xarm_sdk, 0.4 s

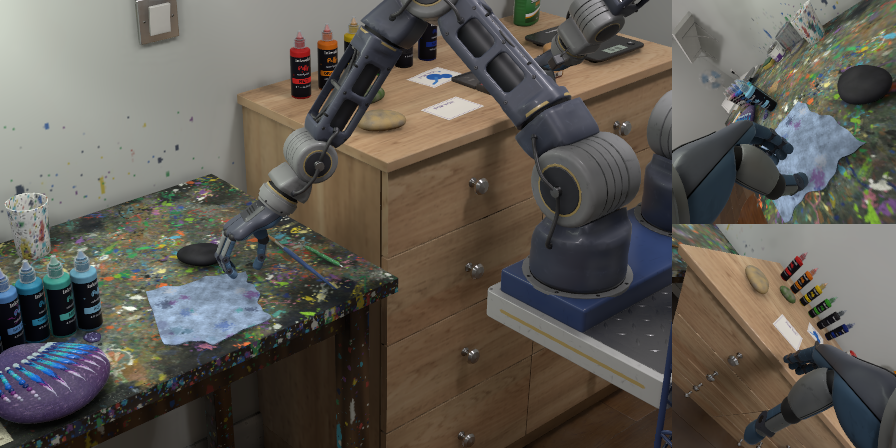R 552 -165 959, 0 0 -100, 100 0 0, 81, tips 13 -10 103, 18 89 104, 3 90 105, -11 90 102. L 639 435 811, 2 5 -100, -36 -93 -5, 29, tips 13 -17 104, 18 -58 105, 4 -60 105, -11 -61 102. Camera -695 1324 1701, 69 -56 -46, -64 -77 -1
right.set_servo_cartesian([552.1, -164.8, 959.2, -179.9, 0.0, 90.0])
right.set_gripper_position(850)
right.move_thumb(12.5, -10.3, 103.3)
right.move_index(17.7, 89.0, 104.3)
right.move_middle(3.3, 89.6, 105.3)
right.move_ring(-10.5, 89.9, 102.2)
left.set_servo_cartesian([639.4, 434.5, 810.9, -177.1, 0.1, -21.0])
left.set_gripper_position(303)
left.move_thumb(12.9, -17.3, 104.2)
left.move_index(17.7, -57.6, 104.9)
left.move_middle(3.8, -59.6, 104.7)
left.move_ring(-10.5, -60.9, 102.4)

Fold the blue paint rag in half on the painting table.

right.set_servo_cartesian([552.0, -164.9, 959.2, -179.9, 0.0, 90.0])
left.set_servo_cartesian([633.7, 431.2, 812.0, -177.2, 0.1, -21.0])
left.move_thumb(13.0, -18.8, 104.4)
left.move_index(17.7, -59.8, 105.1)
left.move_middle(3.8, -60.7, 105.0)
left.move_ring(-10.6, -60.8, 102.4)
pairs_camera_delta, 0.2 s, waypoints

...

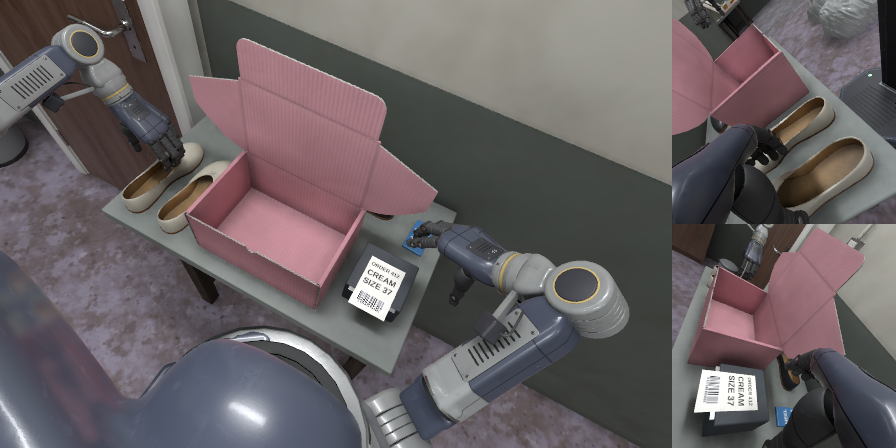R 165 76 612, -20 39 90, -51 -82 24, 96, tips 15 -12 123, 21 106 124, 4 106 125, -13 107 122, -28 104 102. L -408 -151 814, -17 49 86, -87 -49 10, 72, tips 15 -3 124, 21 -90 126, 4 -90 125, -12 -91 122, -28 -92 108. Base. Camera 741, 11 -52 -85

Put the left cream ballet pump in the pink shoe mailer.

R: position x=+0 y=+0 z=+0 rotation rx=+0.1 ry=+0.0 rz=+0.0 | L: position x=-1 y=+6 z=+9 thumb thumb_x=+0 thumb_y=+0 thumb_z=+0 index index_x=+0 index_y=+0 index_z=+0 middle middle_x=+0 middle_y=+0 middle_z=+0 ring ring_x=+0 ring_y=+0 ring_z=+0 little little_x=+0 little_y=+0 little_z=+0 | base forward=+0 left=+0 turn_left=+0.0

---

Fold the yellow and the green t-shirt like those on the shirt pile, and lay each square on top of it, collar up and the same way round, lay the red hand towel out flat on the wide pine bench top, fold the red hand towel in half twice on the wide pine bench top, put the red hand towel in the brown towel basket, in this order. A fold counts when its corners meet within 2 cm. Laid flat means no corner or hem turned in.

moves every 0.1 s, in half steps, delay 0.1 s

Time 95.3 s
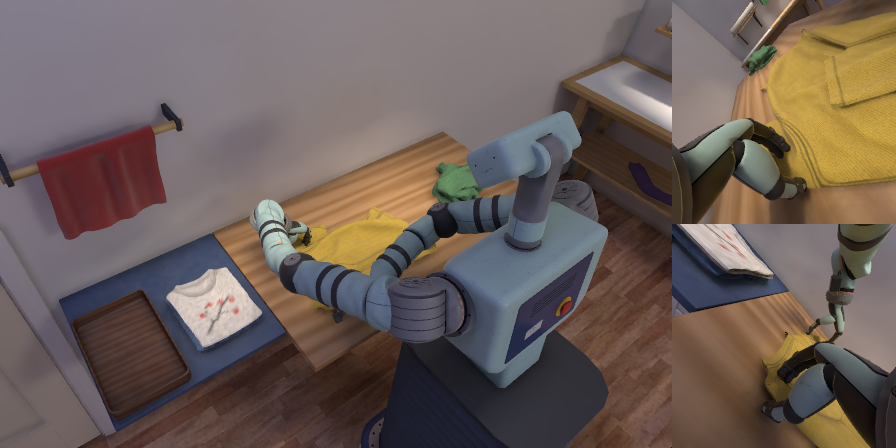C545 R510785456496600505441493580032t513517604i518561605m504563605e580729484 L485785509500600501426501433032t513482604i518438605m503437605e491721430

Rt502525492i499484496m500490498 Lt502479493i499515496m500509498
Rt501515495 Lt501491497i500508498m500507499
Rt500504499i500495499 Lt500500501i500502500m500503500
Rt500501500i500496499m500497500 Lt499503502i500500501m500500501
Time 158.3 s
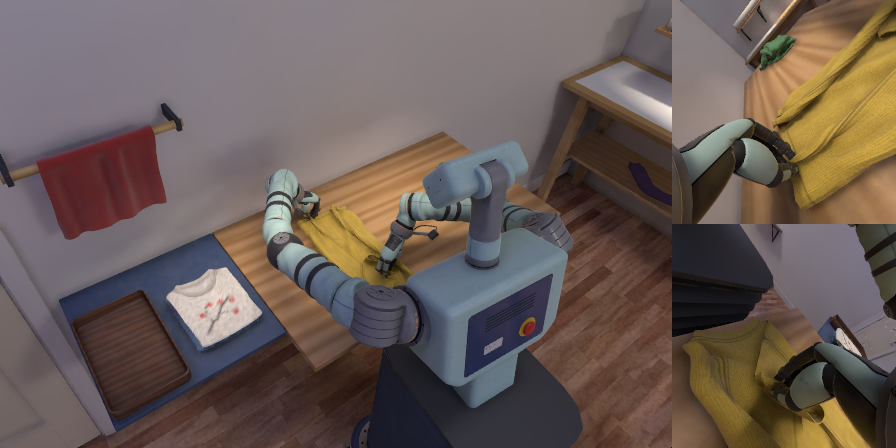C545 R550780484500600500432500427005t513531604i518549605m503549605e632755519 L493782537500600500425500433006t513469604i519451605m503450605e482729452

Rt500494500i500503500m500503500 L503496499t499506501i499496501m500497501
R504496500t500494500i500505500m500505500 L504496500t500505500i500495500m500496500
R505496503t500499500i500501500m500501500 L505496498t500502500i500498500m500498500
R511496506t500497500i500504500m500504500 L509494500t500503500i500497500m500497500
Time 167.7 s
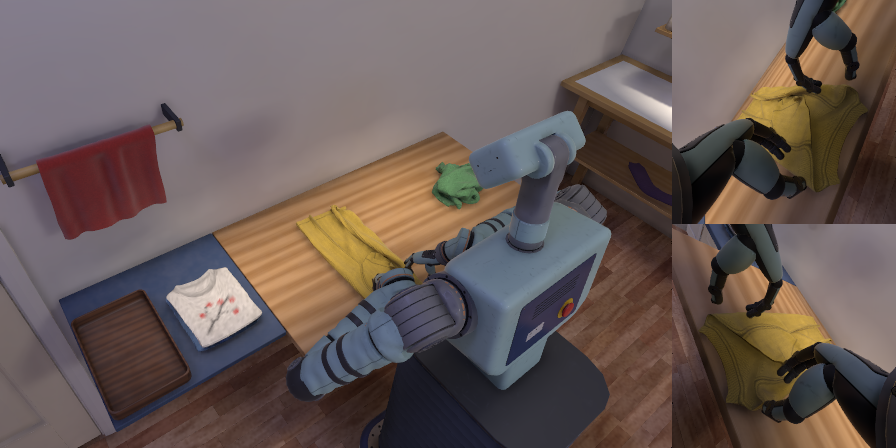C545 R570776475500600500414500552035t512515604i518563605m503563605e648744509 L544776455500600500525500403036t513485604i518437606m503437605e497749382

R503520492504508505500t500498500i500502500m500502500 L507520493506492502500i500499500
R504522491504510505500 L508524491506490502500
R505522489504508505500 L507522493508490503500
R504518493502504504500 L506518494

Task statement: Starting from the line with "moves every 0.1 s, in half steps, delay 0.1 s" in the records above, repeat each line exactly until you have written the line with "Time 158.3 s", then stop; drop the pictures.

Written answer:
moves every 0.1 s, in half steps, delay 0.1 s

Time 95.3 s
C545 R510785456496600505441493580032t513517604i518561605m504563605e580729484 L485785509500600501426501433032t513482604i518438605m503437605e491721430

Rt502525492i499484496m500490498 Lt502479493i499515496m500509498
Rt501515495 Lt501491497i500508498m500507499
Rt500504499i500495499 Lt500500501i500502500m500503500
Rt500501500i500496499m500497500 Lt499503502i500500501m500500501
Time 158.3 s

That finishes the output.